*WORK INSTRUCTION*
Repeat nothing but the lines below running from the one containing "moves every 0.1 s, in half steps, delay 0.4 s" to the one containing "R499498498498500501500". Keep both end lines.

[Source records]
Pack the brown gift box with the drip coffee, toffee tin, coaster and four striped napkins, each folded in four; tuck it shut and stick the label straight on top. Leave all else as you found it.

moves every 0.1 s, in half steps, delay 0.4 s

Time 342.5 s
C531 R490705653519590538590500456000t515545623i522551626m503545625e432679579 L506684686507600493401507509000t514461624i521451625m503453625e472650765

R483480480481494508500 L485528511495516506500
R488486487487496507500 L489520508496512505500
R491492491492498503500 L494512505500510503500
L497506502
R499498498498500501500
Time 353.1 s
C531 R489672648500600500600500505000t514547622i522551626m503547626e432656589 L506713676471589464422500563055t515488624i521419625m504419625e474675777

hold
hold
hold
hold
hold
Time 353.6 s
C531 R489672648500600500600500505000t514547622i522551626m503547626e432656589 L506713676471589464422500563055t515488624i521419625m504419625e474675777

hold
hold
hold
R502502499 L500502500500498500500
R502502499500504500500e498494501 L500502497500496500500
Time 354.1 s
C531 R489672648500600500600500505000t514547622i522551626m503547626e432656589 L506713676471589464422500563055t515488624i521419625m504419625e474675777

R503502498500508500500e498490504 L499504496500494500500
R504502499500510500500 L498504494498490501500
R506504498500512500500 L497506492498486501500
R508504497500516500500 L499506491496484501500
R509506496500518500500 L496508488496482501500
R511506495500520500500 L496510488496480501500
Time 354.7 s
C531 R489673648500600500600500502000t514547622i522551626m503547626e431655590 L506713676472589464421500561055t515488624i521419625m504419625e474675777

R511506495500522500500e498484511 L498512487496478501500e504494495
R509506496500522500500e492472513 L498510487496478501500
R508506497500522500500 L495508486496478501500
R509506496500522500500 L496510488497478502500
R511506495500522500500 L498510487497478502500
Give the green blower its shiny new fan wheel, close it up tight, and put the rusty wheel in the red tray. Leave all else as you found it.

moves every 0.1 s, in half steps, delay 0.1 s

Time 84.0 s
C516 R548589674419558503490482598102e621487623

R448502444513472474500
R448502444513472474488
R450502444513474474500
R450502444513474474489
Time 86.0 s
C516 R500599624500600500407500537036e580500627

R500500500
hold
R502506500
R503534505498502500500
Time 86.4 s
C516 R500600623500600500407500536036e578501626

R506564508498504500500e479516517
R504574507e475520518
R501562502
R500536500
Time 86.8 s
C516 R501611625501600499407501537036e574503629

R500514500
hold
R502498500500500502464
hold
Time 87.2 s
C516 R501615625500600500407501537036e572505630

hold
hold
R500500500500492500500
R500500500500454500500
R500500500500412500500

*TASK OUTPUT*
moves every 0.1 s, in half steps, delay 0.4 s

Time 342.5 s
C531 R490705653519590538590500456000t515545623i522551626m503545625e432679579 L506684686507600493401507509000t514461624i521451625m503453625e472650765

R483480480481494508500 L485528511495516506500
R488486487487496507500 L489520508496512505500
R491492491492498503500 L494512505500510503500
L497506502
R499498498498500501500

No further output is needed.